Bob Long

No. 89, 86, 84, 56
- Position: Linebacker

Personal information
- Born: February 24, 1934 (age 92) South Pasadena, California, U.S.
- Listed height: 6 ft 2 in (1.88 m)
- Listed weight: 240 lb (109 kg)

Career information
- High school: South Pasadena
- College: UCLA
- NFL draft: 1955 (2nd round, 18th overall pick)

Career history
- Los Angeles Rams (1955); Detroit Lions (1955–1959); Cleveland Browns (1960)*; Los Angeles Rams (1960–1961); Dallas Cowboys (1962);
- * Offseason or practice squad member only

Awards and highlights
- NFL champion (1957); National champion (1954); First-team All-PCC (1954);

Career NFL statistics
- Interceptions: 7
- Fumble recoveries: 10
- Stats at Pro Football Reference

= Bob Long (linebacker) =

American football player (born 1934)

Robert Wendell Long (born February 24, 1934) is an American former professional football player who was a linebacker in the National Football League (NFL) for the Los Angeles Rams, Detroit Lions and Dallas Cowboys. He played college football for the UCLA Bruins.

==Early life==
Long attended South Pasadena High School, before moving on to the University of California, Los Angeles. In 1954, he was a part of the team that shared the national championship with Ohio State University.

==Professional career==
===Los Angeles Rams===
Long was selected by the Los Angeles Rams in the second round (18th overall) of the 1955 NFL draft.

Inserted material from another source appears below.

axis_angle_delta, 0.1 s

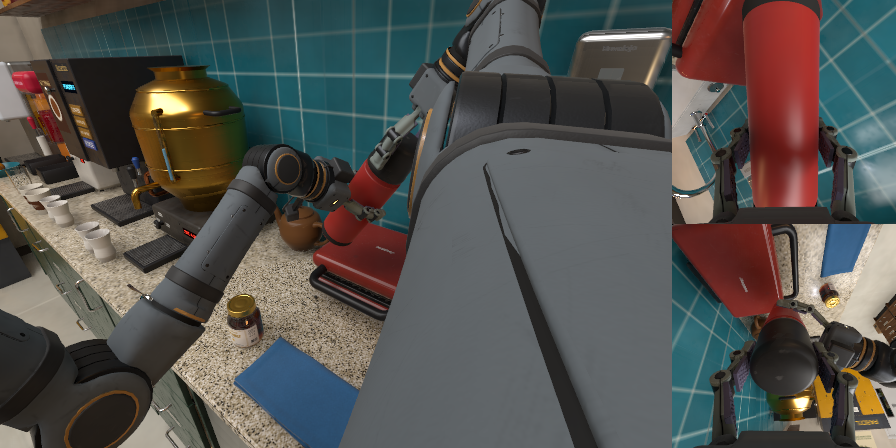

On October 2, he was traded to the Detroit Lions in exchange for a draft choice.

===Detroit Lions===
The converted Long from a defensive end into a linebacker. In 1957, he was a starter at linebacker for the NFL Championship winning team. On July 20, 1960, he was traded along with a first round draft choice (#10-Bobby Crespino), to the Cleveland Browns in exchange for quarterback Jim Ninowski.

===Cleveland Browns===
On August 17, 1960, he was traded to the Los Angeles Rams in exchange for offensive end Leon Clarke.

===Los Angeles Rams===
In 1960, he played in 9 games. In 1961, he played in 13 games. He was released on September 4, 1962. On September 7, he was traded to the Dallas Cowboys along with defensive tackle John Meyers, in exchange for a third round draft choice (#32-Willie Brown).

===Dallas Cowboys===
In 1962, he was a backup linebacker, appearing in 8 games.

==Personal life==
In 1983, he was an assistant football coach at Kansas State University.